My wife thinks that a letter I wrote to her angry father, when he was against my marrying her at age 25, was what convinced him to finally approve. Once we were married, my father-in-law made me write his speeches, and gifted me with shirts and ties.

I was able to parlay my writing abilities into a fruitful career in marketing communications and public relations, and when I embarked on publishing.

Professional differences with Roy led to my departure from PDI, but the conflict was just that—professional. My respect and admiration for him never waned and, in 1991, I asked him to be a godfather at my wedding.

I saw very little of Roy after that. When I met his wife Carmelita for the first time at his wake, I was surprised that she remembered that particular wedding 26 years ago. She said it meant so much to Roy that he cut short a previously planned US trip and went home ahead of her.

I was also surprised to hear that Roy studied in the seminary and knew the faith very well. It gave me great peace when I learned from Carmelita that Roy had become prayerful again in his later years.

Fr. Jose Cremades (March 17, 1931-May 7, 2017). Life was never the same after I met Father Joe in 2005. No words will be enough to describe the positive changes that came out of those weekly encounters I had with him, the profound joy and peace I discovered which stayed with me even through the rough times that came later.

Everything was actually going well at the time. I had a good life—my family, my business. But Father Joe raised the bar and challenged me to aspire for a much higher goal.

Lay spirituality

An Opus Dei priest, Father Joe patiently taught me lay spirituality and how to seek holiness in the middle of the world, following the teachings of St. Josemaria Escriva.

To my astonishment, I learned that I could love and serve God by doing my professional work well and offering it every single day as prayer.

That I could be certain of fulfilling God’s will for me by loving my wife and children and putting their needs ahead of mine.

That holiness was not exclusive to priests and nuns, but was in fact a calling for everyone, including me, within our own personal circumstances.

I learned to pray and live my faith in the very ordinary events of my life, how to be happy and grateful. Most important, I learned the value of human suffering, that the apparent misfortunes in our life can be sanctified and offered as prayer.
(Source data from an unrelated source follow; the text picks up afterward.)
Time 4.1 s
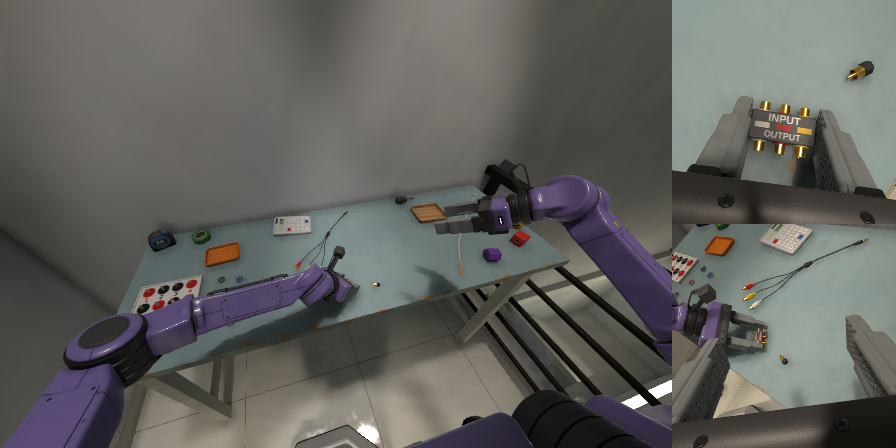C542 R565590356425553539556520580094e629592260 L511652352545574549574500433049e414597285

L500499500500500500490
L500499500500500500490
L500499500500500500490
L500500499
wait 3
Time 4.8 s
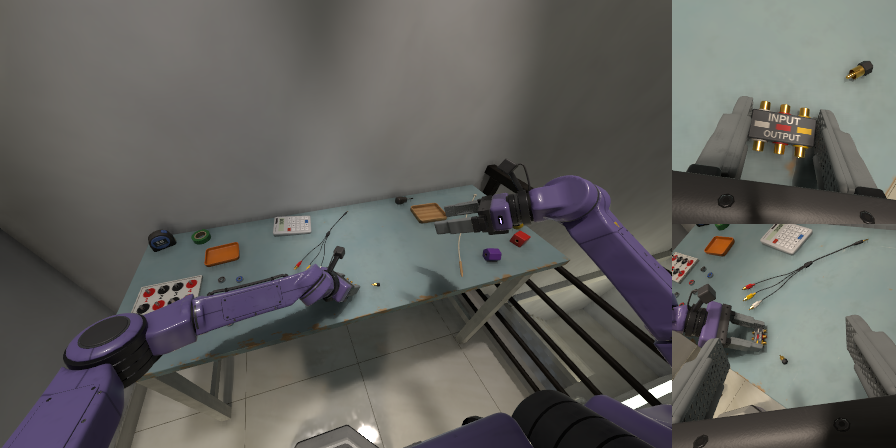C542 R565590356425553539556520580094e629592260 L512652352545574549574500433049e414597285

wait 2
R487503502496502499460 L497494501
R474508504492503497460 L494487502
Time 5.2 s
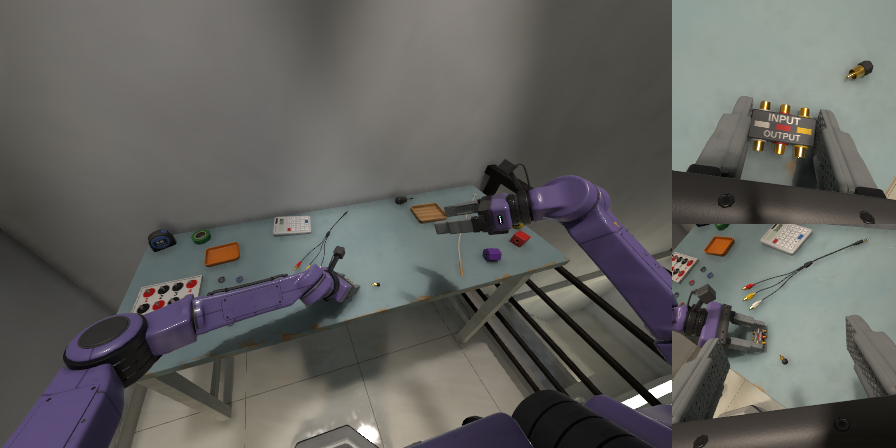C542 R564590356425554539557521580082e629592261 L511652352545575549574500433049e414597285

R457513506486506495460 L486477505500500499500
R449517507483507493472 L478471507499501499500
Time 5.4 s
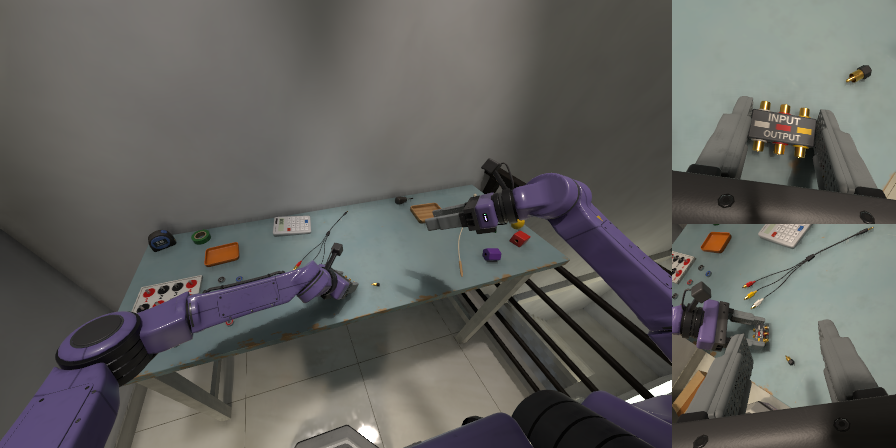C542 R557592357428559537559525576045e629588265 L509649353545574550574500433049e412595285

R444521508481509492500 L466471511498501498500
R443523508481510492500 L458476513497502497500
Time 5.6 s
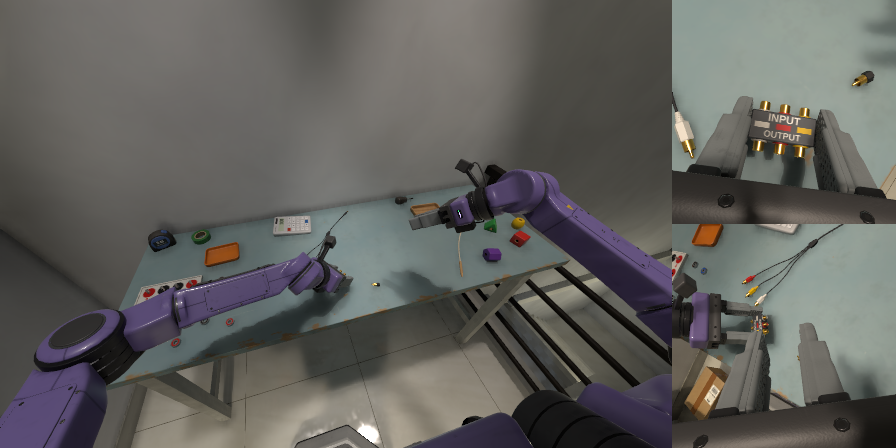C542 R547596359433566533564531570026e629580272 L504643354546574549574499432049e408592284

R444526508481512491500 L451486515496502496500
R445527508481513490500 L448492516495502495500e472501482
When a series of major trials did come, instead of breaking into pieces, I was prepared and came out not unscathed, but more resilient, even grateful.
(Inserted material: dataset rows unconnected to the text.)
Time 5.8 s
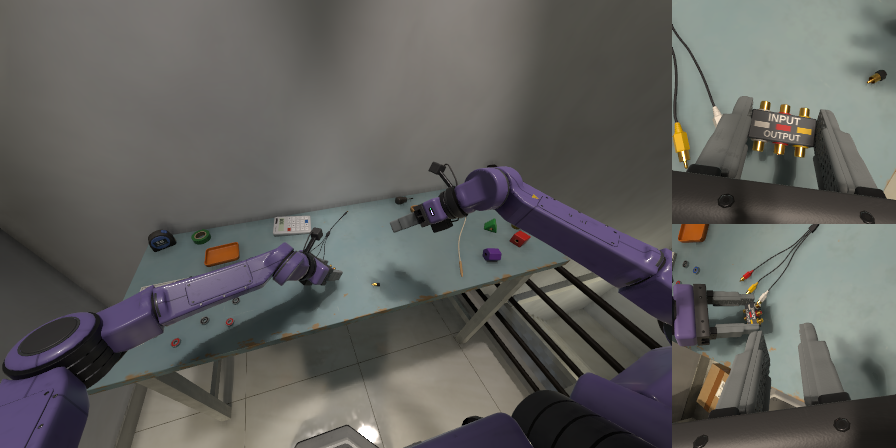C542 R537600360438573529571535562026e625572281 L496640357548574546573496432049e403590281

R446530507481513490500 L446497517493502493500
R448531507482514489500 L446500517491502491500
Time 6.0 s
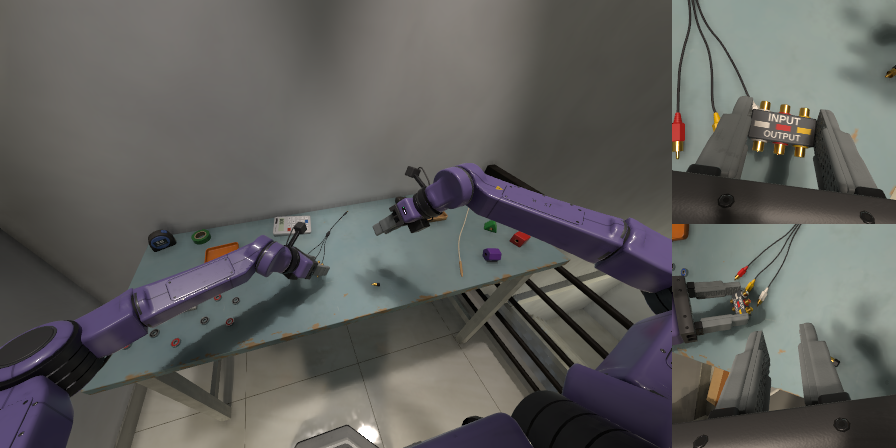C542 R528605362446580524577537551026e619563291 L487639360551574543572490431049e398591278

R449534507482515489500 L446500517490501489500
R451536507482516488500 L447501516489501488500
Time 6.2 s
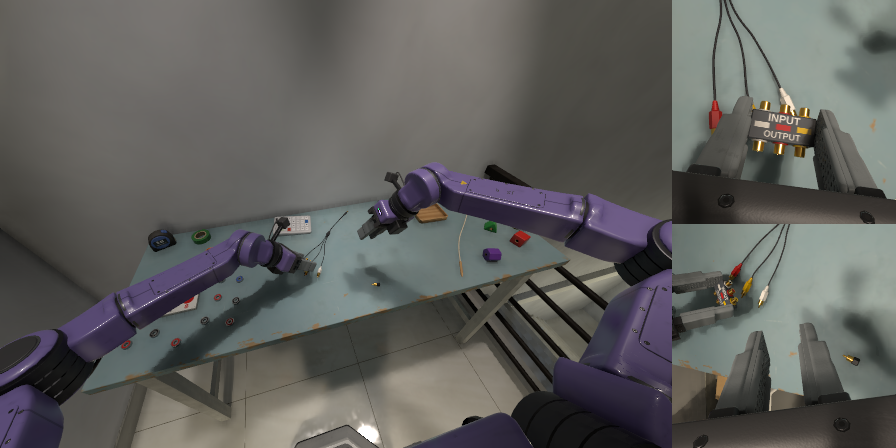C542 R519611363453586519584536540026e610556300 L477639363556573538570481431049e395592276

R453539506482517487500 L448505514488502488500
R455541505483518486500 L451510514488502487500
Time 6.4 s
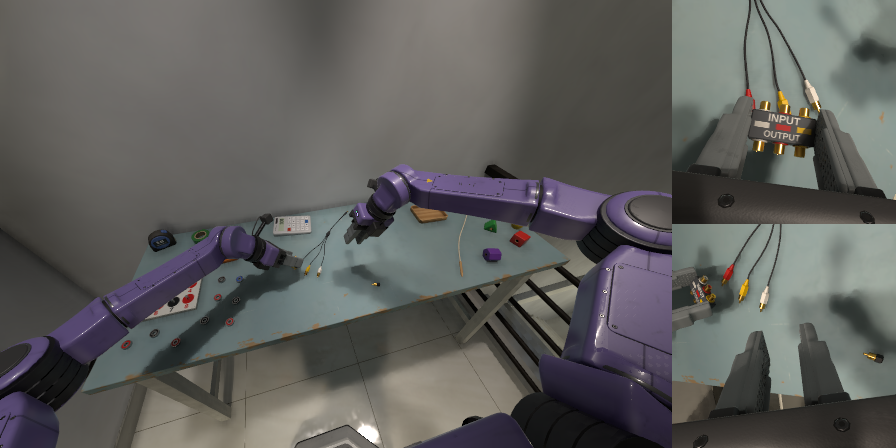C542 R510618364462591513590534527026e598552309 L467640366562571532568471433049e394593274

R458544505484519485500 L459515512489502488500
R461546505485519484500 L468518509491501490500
The struggles that I experienced as an athlete prepared me for trials that came later. The spiritual outlook I acquired not only saved me from turning bitter when things turned bad, it made me see the positive side of all those experiences.

How well God takes care of our needs through the people he sends us. While he allowed me to grow up without a father, he sent three men to take care of my physical, intellectual, and spiritual well-being—Mon, Roy and Father Joe, in that order.